Les entrées en fourrière restent importantes : 39 292 chiens ont été concernés sur l’année, soit 129 chiens par jour. Les mâles représentent 62 % de ces entrées. Par ailleurs, 566 195 chiens ont fait l’objet d’un changement de détenteur et 281 967 ont été déclarés décédés.

Une population animale identifiée en légère hausse

Au 31 décembre 2025, la France compte 18,4 millions de chiens, chats et furets identifiés et estimés vivants. Ce total progresse légèrement, de 0,9 % par rapport à 2024. Il comprend 8 950 433 chats, 9 394 439 chiens et 16 599 furets.

Le baromètre met aussi en lumière la situation des chats libres. Parmi les chats identifiés et considérés comme vivants, ils représentent 5,78 % de la population féline, soit 517 718 animaux enregistrés au 31 décembre 2025. Ce chiffre progresse de 11 % par rapport à 2024, signe d’une meilleure prise en compte de ces animaux vivant en liberté sur le territoire.

Au-delà des chiffres, l’édition 2026 du baromètre I-CAD rappelle une réalité simple : l’identification n’est pas une formalité administrative secondaire.
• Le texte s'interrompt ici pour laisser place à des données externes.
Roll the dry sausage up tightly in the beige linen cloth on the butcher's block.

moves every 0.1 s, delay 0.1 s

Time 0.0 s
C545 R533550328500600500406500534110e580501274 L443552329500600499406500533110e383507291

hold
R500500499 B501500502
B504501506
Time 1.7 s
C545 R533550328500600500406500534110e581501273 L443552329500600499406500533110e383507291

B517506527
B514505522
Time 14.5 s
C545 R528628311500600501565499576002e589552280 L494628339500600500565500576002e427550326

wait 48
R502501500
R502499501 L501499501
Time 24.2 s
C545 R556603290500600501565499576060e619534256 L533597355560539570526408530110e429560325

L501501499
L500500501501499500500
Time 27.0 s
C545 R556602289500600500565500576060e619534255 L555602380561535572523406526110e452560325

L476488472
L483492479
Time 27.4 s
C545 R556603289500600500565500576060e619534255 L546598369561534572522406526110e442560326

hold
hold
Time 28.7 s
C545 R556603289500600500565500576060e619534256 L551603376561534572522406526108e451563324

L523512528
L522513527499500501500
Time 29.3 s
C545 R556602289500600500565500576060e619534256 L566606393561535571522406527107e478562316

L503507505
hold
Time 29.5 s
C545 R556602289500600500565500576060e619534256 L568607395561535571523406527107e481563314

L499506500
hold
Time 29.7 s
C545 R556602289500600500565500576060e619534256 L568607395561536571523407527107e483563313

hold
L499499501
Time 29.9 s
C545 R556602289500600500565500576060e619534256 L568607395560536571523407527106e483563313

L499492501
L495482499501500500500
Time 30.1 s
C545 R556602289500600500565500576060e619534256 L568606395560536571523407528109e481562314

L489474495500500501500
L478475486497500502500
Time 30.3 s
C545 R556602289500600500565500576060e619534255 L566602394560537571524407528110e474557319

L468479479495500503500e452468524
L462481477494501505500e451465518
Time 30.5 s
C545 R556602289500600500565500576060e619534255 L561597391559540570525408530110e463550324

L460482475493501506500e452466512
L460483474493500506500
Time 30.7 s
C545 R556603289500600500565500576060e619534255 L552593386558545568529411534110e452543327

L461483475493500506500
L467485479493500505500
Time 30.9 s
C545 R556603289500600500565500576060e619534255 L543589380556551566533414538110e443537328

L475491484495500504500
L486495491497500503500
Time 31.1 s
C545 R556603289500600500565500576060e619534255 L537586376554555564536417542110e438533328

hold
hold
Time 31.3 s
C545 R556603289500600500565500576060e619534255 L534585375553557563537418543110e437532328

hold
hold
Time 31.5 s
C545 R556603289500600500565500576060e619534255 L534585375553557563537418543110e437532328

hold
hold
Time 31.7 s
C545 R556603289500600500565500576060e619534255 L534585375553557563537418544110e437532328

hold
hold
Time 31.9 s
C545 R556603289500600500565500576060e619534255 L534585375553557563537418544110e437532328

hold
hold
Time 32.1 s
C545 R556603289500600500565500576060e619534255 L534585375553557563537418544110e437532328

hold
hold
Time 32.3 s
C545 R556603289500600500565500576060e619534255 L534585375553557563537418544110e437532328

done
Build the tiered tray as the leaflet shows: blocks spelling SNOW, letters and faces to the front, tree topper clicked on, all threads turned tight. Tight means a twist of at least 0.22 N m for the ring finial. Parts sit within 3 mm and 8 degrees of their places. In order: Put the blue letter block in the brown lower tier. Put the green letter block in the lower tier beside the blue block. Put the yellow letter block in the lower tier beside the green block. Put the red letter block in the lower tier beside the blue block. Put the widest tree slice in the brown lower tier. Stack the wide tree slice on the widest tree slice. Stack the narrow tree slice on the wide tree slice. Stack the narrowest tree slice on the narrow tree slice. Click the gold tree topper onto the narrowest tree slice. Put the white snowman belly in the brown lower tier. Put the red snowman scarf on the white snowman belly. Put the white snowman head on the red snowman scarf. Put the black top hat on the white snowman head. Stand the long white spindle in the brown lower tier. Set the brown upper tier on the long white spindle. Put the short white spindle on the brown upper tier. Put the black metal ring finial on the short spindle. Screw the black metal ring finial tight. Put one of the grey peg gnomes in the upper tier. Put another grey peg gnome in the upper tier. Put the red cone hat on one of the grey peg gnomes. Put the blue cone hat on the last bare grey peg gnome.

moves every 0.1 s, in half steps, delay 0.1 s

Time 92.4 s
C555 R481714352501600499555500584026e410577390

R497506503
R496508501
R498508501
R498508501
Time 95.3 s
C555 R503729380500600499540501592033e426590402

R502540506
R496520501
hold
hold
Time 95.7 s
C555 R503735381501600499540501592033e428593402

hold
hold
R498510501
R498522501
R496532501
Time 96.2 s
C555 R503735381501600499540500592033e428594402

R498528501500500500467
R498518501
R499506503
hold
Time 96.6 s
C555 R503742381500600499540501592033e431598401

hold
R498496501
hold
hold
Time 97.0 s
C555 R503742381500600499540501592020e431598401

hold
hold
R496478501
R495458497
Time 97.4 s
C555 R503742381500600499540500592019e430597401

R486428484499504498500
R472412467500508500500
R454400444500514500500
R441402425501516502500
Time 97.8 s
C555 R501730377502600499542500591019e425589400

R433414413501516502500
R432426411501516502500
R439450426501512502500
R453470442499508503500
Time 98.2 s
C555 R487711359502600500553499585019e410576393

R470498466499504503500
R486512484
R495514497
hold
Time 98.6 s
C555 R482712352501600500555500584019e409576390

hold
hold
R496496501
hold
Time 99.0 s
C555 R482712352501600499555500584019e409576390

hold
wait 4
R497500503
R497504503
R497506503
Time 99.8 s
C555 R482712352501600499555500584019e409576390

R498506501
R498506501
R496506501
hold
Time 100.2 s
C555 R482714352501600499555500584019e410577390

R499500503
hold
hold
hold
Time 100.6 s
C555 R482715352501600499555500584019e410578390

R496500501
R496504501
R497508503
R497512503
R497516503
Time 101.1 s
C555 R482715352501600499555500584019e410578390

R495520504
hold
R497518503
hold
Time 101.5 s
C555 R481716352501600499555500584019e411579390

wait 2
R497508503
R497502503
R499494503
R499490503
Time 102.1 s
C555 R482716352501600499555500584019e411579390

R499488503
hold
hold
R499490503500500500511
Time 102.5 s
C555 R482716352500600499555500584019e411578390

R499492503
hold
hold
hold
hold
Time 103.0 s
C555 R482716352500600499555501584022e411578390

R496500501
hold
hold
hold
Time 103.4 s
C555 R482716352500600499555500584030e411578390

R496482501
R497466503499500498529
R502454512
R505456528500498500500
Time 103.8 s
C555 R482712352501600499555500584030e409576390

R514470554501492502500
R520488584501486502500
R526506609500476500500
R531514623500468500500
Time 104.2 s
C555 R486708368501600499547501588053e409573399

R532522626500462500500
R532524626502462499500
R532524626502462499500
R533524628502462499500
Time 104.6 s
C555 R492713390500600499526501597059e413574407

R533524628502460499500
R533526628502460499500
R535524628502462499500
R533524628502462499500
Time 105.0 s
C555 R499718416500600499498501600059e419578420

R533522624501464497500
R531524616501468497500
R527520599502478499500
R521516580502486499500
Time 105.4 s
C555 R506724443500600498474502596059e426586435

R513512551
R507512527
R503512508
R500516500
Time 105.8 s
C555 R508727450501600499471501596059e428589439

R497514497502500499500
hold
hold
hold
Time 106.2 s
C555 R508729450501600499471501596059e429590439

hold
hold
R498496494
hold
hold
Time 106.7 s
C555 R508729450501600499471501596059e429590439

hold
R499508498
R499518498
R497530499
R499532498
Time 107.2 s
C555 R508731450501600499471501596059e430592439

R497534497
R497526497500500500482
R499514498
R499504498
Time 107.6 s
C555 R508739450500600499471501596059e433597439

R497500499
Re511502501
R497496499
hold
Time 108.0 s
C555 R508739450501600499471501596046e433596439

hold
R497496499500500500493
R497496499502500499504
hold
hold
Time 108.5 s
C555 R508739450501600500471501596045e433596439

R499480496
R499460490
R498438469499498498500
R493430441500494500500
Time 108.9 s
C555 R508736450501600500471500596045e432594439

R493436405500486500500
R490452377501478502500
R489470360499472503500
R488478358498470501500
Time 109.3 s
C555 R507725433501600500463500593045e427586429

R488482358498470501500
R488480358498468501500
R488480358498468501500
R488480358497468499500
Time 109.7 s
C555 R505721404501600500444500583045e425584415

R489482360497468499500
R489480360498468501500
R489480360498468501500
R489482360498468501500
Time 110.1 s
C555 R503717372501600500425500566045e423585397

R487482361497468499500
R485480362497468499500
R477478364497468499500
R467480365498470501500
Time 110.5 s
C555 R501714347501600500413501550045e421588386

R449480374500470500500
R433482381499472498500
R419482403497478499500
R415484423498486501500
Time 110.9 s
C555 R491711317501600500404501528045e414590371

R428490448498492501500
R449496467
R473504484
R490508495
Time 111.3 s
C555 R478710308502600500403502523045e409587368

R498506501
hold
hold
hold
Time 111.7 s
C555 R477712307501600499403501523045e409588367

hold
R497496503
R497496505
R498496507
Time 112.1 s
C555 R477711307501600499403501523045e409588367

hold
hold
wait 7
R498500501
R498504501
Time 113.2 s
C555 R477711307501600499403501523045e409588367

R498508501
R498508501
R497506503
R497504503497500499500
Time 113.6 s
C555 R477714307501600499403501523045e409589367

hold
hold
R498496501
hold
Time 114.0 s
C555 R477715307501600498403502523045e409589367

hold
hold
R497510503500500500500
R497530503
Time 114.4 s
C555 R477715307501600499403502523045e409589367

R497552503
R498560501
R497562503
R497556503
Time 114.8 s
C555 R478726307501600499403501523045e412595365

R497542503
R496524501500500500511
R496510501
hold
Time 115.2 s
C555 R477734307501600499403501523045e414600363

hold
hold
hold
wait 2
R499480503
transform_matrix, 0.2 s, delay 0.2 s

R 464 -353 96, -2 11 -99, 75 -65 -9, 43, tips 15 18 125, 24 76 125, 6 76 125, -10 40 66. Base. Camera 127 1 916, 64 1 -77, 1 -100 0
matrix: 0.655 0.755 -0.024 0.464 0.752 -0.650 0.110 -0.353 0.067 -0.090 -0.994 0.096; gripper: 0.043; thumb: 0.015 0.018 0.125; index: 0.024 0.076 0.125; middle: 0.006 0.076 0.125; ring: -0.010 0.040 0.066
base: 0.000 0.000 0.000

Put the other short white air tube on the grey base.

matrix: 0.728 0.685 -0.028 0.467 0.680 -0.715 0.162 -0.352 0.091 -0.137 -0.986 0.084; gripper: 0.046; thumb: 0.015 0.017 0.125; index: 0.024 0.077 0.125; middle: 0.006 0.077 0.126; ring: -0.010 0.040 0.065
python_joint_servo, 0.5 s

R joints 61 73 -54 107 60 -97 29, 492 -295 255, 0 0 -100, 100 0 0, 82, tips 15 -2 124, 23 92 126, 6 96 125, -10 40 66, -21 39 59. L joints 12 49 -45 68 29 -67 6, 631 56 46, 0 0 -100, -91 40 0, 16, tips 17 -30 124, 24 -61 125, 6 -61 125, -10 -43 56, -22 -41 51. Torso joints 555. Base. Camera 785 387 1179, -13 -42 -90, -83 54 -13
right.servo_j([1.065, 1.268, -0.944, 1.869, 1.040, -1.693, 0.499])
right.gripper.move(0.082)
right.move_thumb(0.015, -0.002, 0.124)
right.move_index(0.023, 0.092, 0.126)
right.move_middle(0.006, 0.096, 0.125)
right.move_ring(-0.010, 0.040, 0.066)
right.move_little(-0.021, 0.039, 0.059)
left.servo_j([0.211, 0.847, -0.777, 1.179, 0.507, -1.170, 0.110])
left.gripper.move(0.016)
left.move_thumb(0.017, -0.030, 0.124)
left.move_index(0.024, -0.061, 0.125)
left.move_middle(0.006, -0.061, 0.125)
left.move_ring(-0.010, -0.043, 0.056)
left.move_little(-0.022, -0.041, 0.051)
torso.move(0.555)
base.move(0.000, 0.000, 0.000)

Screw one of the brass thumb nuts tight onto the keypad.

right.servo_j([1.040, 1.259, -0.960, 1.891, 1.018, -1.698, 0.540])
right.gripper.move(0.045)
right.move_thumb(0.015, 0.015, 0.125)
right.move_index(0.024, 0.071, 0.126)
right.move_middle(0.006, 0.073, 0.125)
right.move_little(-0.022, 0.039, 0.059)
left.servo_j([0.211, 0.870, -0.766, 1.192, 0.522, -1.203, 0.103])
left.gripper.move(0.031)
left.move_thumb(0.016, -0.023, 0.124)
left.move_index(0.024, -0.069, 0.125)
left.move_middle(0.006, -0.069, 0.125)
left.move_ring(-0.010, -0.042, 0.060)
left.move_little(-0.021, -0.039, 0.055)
Elle constitue un acte de protection. Elle donne à l’animal une identité officielle, sécurise le lien avec son détenteur et facilite l’action des professionnels en cas de perte, de cession, d’abandon ou de décès.

Dans un pays où les chiens et les chats occupent une place affective majeure, l’enjeu est désormais de consolider les bons réflexes : identifier l’animal, mettre à jour ses coordonnées, déclarer une perte, signaler une retrouvaille, enregistrer un changement de détenteur et accompagner administrativement la fin de vie. Le fichier national apparaît ainsi comme un outil discret, mais essentiel, au service du bien-être animal et de la responsabilité des détenteurs.